Due to the specific nature of the Web, a number of methodologies have been developed particulary for WIS design ranging from earlier methodologies as RMM [8], through the object-oriented approaches as OOHDM [13] and UWE [11], to methodologies as WebML [2]. Some of the methodologies do not support the design of interactive WIS (e.g. RMM considers only static navigation specification), and some do (e.g. object-oriented methods or WebML).

In our perception, a WIS is an information system generating hypermedia presentations delivered by means of the Web to users. Hera [5] is a model-driven WIS design methodology that specifies a number of design steps and their outputs in terms of models. The models describe different facets of the system and are used during the process of hypermedia presentation generation. Every concrete model is built from primitive concepts that are defined and hierarchically organized in a schema for the model. An analogical example in an object-oriented structure modelling method (e.g. UML class diagram) is a concrete class structure where a schema for these models defines terms as "class", "association", "specialization", etc. and their relationships.

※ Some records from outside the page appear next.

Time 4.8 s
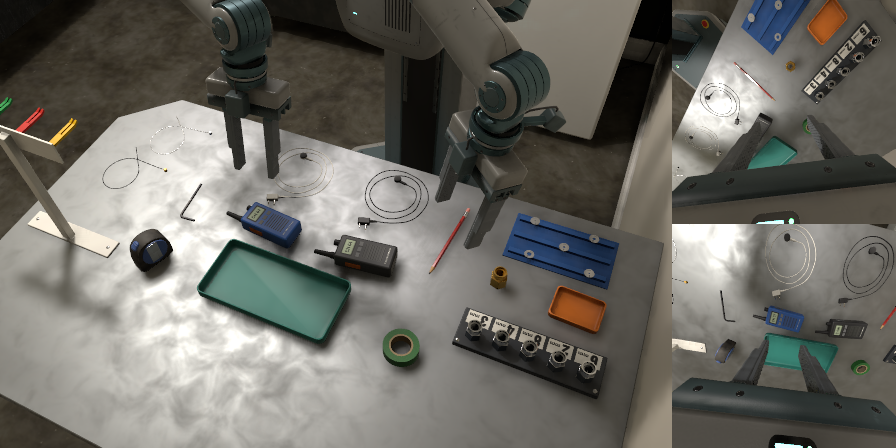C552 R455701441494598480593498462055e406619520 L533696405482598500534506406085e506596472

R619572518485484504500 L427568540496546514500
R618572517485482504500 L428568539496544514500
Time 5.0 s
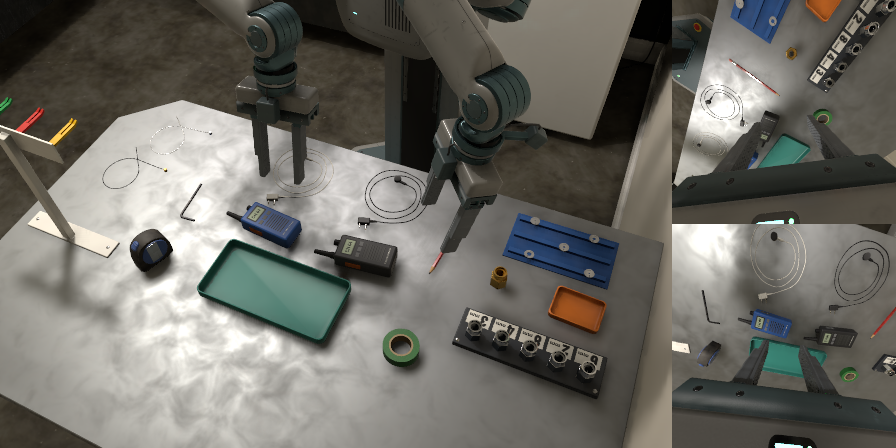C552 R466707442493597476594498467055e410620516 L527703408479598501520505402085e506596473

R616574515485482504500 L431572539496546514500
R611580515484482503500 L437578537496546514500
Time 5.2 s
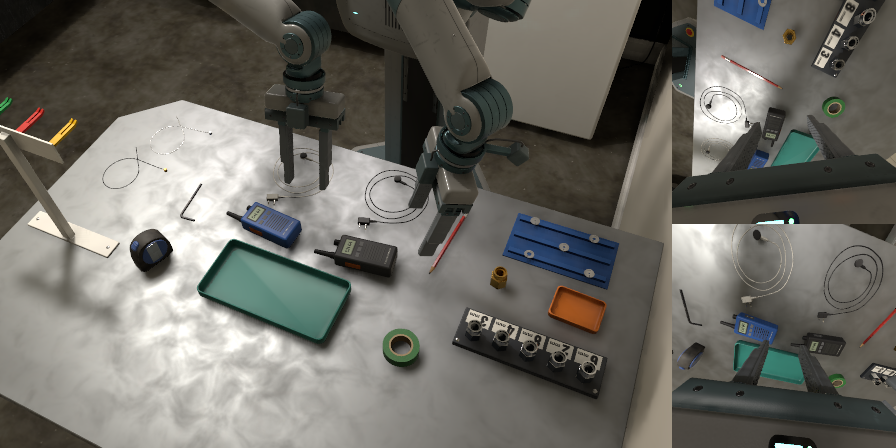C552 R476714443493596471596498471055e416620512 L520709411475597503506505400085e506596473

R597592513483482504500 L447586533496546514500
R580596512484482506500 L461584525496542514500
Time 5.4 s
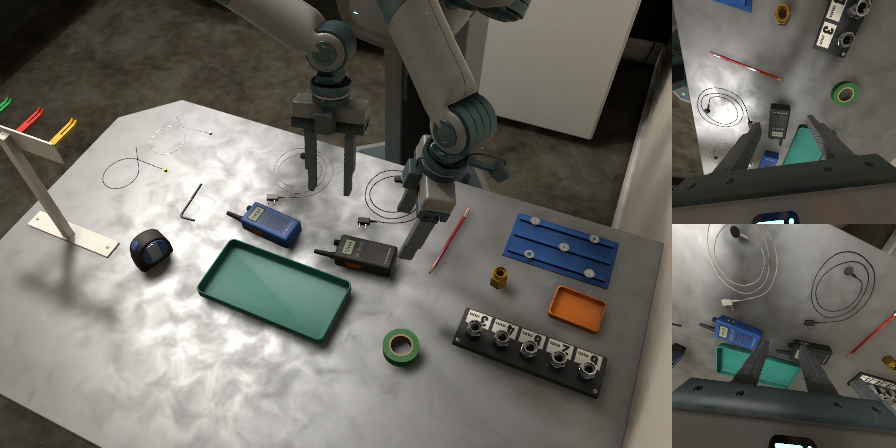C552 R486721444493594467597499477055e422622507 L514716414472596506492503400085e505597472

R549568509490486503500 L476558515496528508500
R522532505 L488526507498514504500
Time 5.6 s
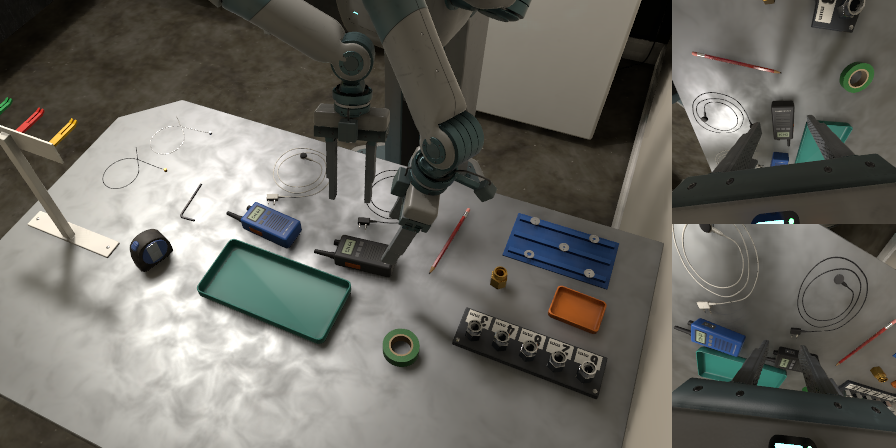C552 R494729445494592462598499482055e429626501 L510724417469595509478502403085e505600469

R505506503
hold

Hera supports the generation of adaptable and adaptive hypertext presentations. Adaptability is adjusting presentations to features known before the generation process (for example the characteristics of the hardware platform: a presentation looks differently on a WAP phone and on a PC). Adaptivity is conditional inclusion of page fragments and conditional link hiding where both are based on dynamically changing features: a user model is dynamically updated during the browsing. Although both mechanisms contribute to the usability of presentations for concrete users, they do not make presentations interactive (in the sense we have defined earlier).

Even though Hera was not explicitly aimed for the design of interactive WIS, we consider possibilities of its deployment for these applications. In this paper we investigate the application of Hera for authoring of interactive WIS. A possible application is demonstrated on a simple example of a poster sales process in an on-line museum poster shop, where we show the combination of specifying interaction and navigation structure.

In section 2 basic principles of Hera's methodology and framework are briefly described. The requirements for the on-line poster shop example are specified in section 3, and the proposed design focusing on the navigation and interaction aspects is explained in section 4. Possible consequences for the extension of the Hera architecture and its implementation are discussed in section 5.

2. Hera

In Hera a WIS accepts a request from the user, collects necessary data from distributed data sources, integrates the data, and using a process of data transformations forms a hypermedia presentation in concrete end format (e.g. HTML).

The Hera methodology defines a set of design steps that need to be taken to build a set of models and data transformation procedures. The models specify views on certain aspects of the transformation process, particulary the structure of data in different stages of the process. Concrete models are constructed from primitive concepts that are defined in so called model schemas.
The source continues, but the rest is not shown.